Friday, August 5, 2011


Today I was involved in a friendly Facebook discussion on the meaning of divinity.  Now, my idea of God is not like most.  To me, “God” is an energy; a universal love.  Love is something that is central to all of the world’s major traditions.  That’s why I feel a special connection to my many Muslim sisters and brothers during this month of Ramadan.  I take my relationship to those who share in this universal love beyond friendship.  If you believe in love, and believe in practicing it in your life, you are a sibling of mine; a spiritual sibling.  My religion is love, and love is inclusive not exclusive. 

Love IS divinity.  If one focuses their vision, one can see love in all facets of the universe.  Chardin has mentioned that even evolution shows the principles of love.  It is a Capitalistic society that sees Darwin’s ideas as “survival of the fittest” and counter to love.  No, if we view it as the coming together of ever increasing complexity and consciousness, then that is unity, and unity is a form of love.  Evolution is perfectly compatible, in my humble opinion, with religion, and science and religion do not have to be at odds.  They can be united in the truths that both aspects of humanity have found in the universe.

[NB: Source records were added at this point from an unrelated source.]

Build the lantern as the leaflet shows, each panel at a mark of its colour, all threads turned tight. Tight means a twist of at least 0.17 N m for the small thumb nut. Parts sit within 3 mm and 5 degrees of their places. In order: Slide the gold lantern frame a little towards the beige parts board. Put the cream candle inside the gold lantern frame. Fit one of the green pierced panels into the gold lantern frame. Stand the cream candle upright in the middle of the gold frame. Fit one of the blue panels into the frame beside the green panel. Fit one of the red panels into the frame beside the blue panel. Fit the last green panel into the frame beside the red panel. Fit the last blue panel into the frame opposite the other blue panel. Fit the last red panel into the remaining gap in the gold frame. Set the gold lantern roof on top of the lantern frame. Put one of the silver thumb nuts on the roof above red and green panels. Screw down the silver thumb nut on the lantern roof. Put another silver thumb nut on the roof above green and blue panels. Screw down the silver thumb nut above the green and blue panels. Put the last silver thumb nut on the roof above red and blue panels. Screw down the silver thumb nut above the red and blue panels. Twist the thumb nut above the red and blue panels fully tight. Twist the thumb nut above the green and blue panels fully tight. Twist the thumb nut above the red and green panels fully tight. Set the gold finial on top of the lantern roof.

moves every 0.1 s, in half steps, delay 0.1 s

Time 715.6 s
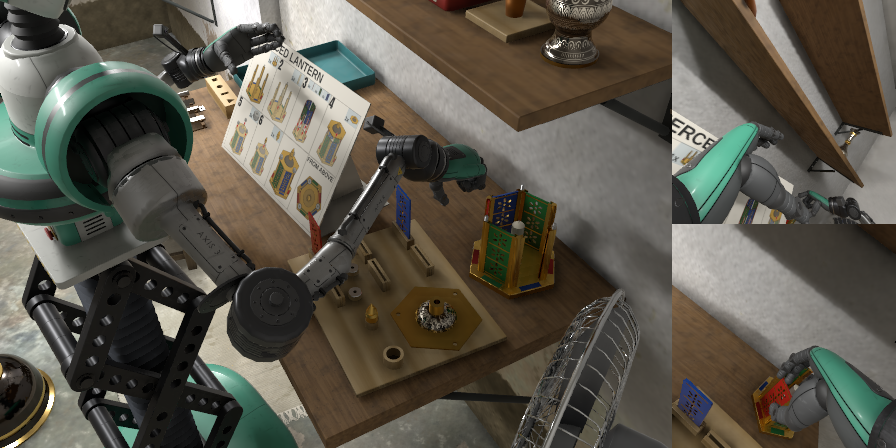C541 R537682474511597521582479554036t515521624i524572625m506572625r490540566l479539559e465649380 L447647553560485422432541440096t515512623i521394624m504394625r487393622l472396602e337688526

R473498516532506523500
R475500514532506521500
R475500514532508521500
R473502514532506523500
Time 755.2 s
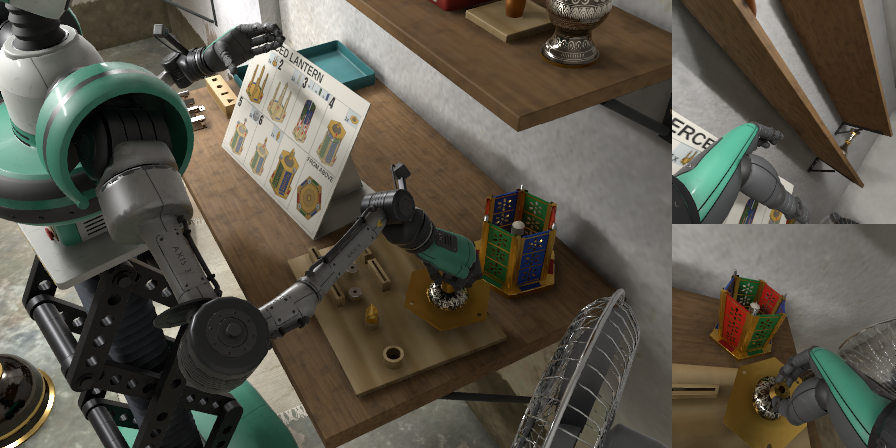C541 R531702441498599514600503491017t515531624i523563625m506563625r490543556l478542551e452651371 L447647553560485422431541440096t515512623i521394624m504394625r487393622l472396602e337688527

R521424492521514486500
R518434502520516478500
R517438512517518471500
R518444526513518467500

I had asked a few of my Muslim friends for responses on what they thought about Ramadan; both in general, and if they had any particular thoughts about a Ramadan memory from a certain year.  I received a response from a dear sister, whose name I’ll keep anonymous, and I enjoyed this statement in particular as it contained a universal truth:  “You have to train yourself to do good and not just run behind your desires. I feel peace in this month.”  Ramadan, due to my Christian background (I no longer consider myself a Christian or belonging to any one religion) has been shut out of the education I received growing up.  I believe that to be true of many in the West, and I don’t need to go on in this context about the misunderstandings we have of Islam here in the United States and many parts of Europe. 

Many know that Ramadan is first and foremost a recognition of Allah’s delivered message to The Prophet in the form of the Qur’an.  The Qur’an states that Allah “sent down the Criterion to His servant, that it might be an admonition to all worlds”.  This is the month for Muslims to recognize and give praise to Allah for sending the divine message.  It is a time for self-discipline, for peaceful relationships, for communal gatherings after sunset, for a commitment and a goal in the ritual of fasting, and for prayer.  Everything in Ramadan represents love, and that is where I find common ground with my Muslim sisters and brothers, even though I am not Muslim. 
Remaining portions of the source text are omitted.